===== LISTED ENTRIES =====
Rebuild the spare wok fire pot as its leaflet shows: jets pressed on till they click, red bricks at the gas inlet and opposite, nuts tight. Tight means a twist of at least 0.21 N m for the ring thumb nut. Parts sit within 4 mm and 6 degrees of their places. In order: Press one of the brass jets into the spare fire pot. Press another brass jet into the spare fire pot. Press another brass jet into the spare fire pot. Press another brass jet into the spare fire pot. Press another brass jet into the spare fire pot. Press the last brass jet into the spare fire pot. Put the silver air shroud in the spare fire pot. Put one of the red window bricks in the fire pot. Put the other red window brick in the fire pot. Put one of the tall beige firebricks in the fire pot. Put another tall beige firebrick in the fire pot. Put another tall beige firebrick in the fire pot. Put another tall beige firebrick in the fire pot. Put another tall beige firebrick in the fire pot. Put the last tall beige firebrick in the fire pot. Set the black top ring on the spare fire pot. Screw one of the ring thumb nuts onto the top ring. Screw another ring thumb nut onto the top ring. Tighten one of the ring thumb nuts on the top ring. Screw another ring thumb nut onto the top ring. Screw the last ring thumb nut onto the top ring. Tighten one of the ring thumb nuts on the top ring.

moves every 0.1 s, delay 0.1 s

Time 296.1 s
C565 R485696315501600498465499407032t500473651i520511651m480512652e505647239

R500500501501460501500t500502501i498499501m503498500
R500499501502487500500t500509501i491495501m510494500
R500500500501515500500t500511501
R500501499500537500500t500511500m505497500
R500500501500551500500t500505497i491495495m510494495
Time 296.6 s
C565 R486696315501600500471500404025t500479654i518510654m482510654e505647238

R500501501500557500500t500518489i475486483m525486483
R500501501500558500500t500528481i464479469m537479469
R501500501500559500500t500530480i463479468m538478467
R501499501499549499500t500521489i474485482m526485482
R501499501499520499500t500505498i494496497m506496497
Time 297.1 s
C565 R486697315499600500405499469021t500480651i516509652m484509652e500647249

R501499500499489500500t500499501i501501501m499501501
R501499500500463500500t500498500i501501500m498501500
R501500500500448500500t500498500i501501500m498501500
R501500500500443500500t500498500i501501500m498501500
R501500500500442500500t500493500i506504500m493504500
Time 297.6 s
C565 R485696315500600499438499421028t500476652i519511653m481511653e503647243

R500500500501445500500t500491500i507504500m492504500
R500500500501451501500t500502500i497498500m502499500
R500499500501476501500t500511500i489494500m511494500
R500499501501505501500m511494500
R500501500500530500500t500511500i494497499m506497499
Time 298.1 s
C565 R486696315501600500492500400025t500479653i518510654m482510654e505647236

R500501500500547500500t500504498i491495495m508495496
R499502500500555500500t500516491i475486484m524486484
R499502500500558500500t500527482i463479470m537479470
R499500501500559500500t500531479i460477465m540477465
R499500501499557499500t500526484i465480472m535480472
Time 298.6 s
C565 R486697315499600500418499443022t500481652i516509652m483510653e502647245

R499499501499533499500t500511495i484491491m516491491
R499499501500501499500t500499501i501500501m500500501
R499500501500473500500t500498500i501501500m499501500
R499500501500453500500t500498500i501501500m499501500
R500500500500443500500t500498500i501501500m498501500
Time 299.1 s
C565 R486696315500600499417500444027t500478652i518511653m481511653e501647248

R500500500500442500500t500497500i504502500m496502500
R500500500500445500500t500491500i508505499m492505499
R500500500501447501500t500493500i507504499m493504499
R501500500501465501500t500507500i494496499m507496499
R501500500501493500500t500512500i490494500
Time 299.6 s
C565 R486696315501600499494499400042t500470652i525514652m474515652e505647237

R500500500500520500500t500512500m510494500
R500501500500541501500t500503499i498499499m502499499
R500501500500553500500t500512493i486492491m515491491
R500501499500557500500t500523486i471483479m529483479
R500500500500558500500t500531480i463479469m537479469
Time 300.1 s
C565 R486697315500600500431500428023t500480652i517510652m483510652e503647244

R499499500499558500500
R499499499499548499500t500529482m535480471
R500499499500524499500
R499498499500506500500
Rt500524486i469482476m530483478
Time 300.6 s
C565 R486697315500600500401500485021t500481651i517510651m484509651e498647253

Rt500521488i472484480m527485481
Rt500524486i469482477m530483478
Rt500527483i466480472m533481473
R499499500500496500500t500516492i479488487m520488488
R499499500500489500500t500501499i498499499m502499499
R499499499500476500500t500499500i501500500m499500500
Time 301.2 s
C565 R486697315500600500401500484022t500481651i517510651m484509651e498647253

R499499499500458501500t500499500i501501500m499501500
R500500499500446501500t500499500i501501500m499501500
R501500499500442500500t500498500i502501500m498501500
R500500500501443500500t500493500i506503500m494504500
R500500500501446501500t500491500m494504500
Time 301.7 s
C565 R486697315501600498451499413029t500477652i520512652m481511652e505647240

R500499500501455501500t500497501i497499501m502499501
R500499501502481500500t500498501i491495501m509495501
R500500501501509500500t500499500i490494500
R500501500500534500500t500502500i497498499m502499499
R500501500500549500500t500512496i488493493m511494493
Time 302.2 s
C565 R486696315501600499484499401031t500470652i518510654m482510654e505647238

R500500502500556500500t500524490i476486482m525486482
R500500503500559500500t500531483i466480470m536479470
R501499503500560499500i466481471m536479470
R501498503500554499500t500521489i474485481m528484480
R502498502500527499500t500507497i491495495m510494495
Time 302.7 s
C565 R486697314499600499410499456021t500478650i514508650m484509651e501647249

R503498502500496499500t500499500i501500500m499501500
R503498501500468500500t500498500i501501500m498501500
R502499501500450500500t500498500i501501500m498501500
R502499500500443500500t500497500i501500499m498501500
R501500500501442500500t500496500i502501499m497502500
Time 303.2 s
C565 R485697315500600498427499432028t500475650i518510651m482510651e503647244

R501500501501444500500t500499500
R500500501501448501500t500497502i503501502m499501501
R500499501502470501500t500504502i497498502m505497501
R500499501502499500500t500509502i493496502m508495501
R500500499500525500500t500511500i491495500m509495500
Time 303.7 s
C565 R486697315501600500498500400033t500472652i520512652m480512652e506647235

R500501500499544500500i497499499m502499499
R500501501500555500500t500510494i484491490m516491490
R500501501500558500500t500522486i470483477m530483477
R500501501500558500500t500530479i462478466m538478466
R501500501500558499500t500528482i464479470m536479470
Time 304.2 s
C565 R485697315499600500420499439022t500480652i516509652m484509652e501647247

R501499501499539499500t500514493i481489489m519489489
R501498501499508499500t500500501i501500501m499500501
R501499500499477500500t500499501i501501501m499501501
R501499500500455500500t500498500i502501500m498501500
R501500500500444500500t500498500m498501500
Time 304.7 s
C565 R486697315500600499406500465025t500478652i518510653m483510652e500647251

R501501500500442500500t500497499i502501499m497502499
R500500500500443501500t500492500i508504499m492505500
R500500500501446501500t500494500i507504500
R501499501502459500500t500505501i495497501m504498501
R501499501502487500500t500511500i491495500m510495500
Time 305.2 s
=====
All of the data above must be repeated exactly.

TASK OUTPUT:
Rebuild the spare wok fire pot as its leaflet shows: jets pressed on till they click, red bricks at the gas inlet and opposite, nuts tight. Tight means a twist of at least 0.21 N m for the ring thumb nut. Parts sit within 4 mm and 6 degrees of their places. In order: Press one of the brass jets into the spare fire pot. Press another brass jet into the spare fire pot. Press another brass jet into the spare fire pot. Press another brass jet into the spare fire pot. Press another brass jet into the spare fire pot. Press the last brass jet into the spare fire pot. Put the silver air shroud in the spare fire pot. Put one of the red window bricks in the fire pot. Put the other red window brick in the fire pot. Put one of the tall beige firebricks in the fire pot. Put another tall beige firebrick in the fire pot. Put another tall beige firebrick in the fire pot. Put another tall beige firebrick in the fire pot. Put another tall beige firebrick in the fire pot. Put the last tall beige firebrick in the fire pot. Set the black top ring on the spare fire pot. Screw one of the ring thumb nuts onto the top ring. Screw another ring thumb nut onto the top ring. Tighten one of the ring thumb nuts on the top ring. Screw another ring thumb nut onto the top ring. Screw the last ring thumb nut onto the top ring. Tighten one of the ring thumb nuts on the top ring.

moves every 0.1 s, delay 0.1 s

Time 296.1 s
C565 R485696315501600498465499407032t500473651i520511651m480512652e505647239

R500500501501460501500t500502501i498499501m503498500
R500499501502487500500t500509501i491495501m510494500
R500500500501515500500t500511501
R500501499500537500500t500511500m505497500
R500500501500551500500t500505497i491495495m510494495
Time 296.6 s
C565 R486696315501600500471500404025t500479654i518510654m482510654e505647238

R500501501500557500500t500518489i475486483m525486483
R500501501500558500500t500528481i464479469m537479469
R501500501500559500500t500530480i463479468m538478467
R501499501499549499500t500521489i474485482m526485482
R501499501499520499500t500505498i494496497m506496497
Time 297.1 s
C565 R486697315499600500405499469021t500480651i516509652m484509652e500647249

R501499500499489500500t500499501i501501501m499501501
R501499500500463500500t500498500i501501500m498501500
R501500500500448500500t500498500i501501500m498501500
R501500500500443500500t500498500i501501500m498501500
R501500500500442500500t500493500i506504500m493504500
Time 297.6 s
C565 R485696315500600499438499421028t500476652i519511653m481511653e503647243

R500500500501445500500t500491500i507504500m492504500
R500500500501451501500t500502500i497498500m502499500
R500499500501476501500t500511500i489494500m511494500
R500499501501505501500m511494500
R500501500500530500500t500511500i494497499m506497499
Time 298.1 s
C565 R486696315501600500492500400025t500479653i518510654m482510654e505647236

R500501500500547500500t500504498i491495495m508495496
R499502500500555500500t500516491i475486484m524486484
R499502500500558500500t500527482i463479470m537479470
R499500501500559500500t500531479i460477465m540477465
R499500501499557499500t500526484i465480472m535480472
Time 298.6 s
C565 R486697315499600500418499443022t500481652i516509652m483510653e502647245

R499499501499533499500t500511495i484491491m516491491
R499499501500501499500t500499501i501500501m500500501
R499500501500473500500t500498500i501501500m499501500
R499500501500453500500t500498500i501501500m499501500
R500500500500443500500t500498500i501501500m498501500
Time 299.1 s
C565 R486696315500600499417500444027t500478652i518511653m481511653e501647248

R500500500500442500500t500497500i504502500m496502500
R500500500500445500500t500491500i508505499m492505499
R500500500501447501500t500493500i507504499m493504499
R501500500501465501500t500507500i494496499m507496499
R501500500501493500500t500512500i490494500
Time 299.6 s
C565 R486696315501600499494499400042t500470652i525514652m474515652e505647237

R500500500500520500500t500512500m510494500
R500501500500541501500t500503499i498499499m502499499
R500501500500553500500t500512493i486492491m515491491
R500501499500557500500t500523486i471483479m529483479
R500500500500558500500t500531480i463479469m537479469
Time 300.1 s
C565 R486697315500600500431500428023t500480652i517510652m483510652e503647244

R499499500499558500500
R499499499499548499500t500529482m535480471
R500499499500524499500
R499498499500506500500
Rt500524486i469482476m530483478
Time 300.6 s
C565 R486697315500600500401500485021t500481651i517510651m484509651e498647253

Rt500521488i472484480m527485481
Rt500524486i469482477m530483478
Rt500527483i466480472m533481473
R499499500500496500500t500516492i479488487m520488488
R499499500500489500500t500501499i498499499m502499499
R499499499500476500500t500499500i501500500m499500500
Time 301.2 s
C565 R486697315500600500401500484022t500481651i517510651m484509651e498647253

R499499499500458501500t500499500i501501500m499501500
R500500499500446501500t500499500i501501500m499501500
R501500499500442500500t500498500i502501500m498501500
R500500500501443500500t500493500i506503500m494504500
R500500500501446501500t500491500m494504500
Time 301.7 s
C565 R486697315501600498451499413029t500477652i520512652m481511652e505647240

R500499500501455501500t500497501i497499501m502499501
R500499501502481500500t500498501i491495501m509495501
R500500501501509500500t500499500i490494500
R500501500500534500500t500502500i497498499m502499499
R500501500500549500500t500512496i488493493m511494493
Time 302.2 s
C565 R486696315501600499484499401031t500470652i518510654m482510654e505647238

R500500502500556500500t500524490i476486482m525486482
R500500503500559500500t500531483i466480470m536479470
R501499503500560499500i466481471m536479470
R501498503500554499500t500521489i474485481m528484480
R502498502500527499500t500507497i491495495m510494495
Time 302.7 s
C565 R486697314499600499410499456021t500478650i514508650m484509651e501647249

R503498502500496499500t500499500i501500500m499501500
R503498501500468500500t500498500i501501500m498501500
R502499501500450500500t500498500i501501500m498501500
R502499500500443500500t500497500i501500499m498501500
R501500500501442500500t500496500i502501499m497502500
Time 303.2 s
C565 R485697315500600498427499432028t500475650i518510651m482510651e503647244

R501500501501444500500t500499500
R500500501501448501500t500497502i503501502m499501501
R500499501502470501500t500504502i497498502m505497501
R500499501502499500500t500509502i493496502m508495501
R500500499500525500500t500511500i491495500m509495500
Time 303.7 s
C565 R486697315501600500498500400033t500472652i520512652m480512652e506647235

R500501500499544500500i497499499m502499499
R500501501500555500500t500510494i484491490m516491490
R500501501500558500500t500522486i470483477m530483477
R500501501500558500500t500530479i462478466m538478466
R501500501500558499500t500528482i464479470m536479470
Time 304.2 s
C565 R485697315499600500420499439022t500480652i516509652m484509652e501647247

R501499501499539499500t500514493i481489489m519489489
R501498501499508499500t500500501i501500501m499500501
R501499500499477500500t500499501i501501501m499501501
R501499500500455500500t500498500i502501500m498501500
R501500500500444500500t500498500m498501500
Time 304.7 s
C565 R486697315500600499406500465025t500478652i518510653m483510652e500647251

R501501500500442500500t500497499i502501499m497502499
R500500500500443501500t500492500i508504499m492505500
R500500500501446501500t500494500i507504500
R501499501502459500500t500505501i495497501m504498501
R501499501502487500500t500511500i491495500m510495500
Time 305.2 s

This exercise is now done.